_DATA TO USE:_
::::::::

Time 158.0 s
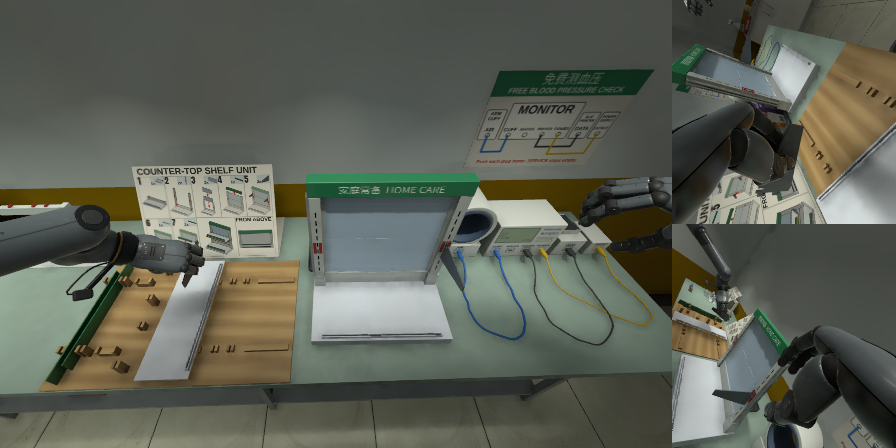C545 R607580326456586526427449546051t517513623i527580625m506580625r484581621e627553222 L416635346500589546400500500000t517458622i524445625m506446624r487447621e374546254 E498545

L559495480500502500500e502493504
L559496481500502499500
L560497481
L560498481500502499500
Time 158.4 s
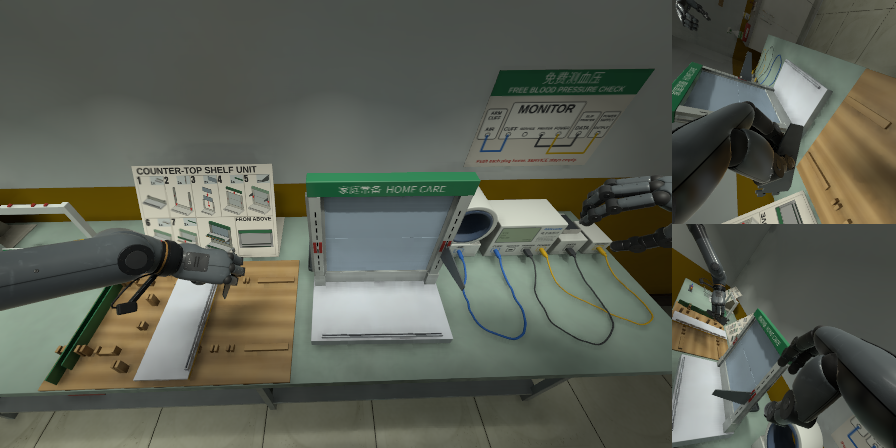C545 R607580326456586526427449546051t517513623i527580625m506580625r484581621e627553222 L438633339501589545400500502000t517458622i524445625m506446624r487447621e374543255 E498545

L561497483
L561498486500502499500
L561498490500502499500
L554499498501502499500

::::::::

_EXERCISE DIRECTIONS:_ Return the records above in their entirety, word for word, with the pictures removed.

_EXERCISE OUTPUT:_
Time 158.0 s
C545 R607580326456586526427449546051t517513623i527580625m506580625r484581621e627553222 L416635346500589546400500500000t517458622i524445625m506446624r487447621e374546254 E498545

L559495480500502500500e502493504
L559496481500502499500
L560497481
L560498481500502499500
Time 158.4 s
C545 R607580326456586526427449546051t517513623i527580625m506580625r484581621e627553222 L438633339501589545400500502000t517458622i524445625m506446624r487447621e374543255 E498545

L561497483
L561498486500502499500
L561498490500502499500
L554499498501502499500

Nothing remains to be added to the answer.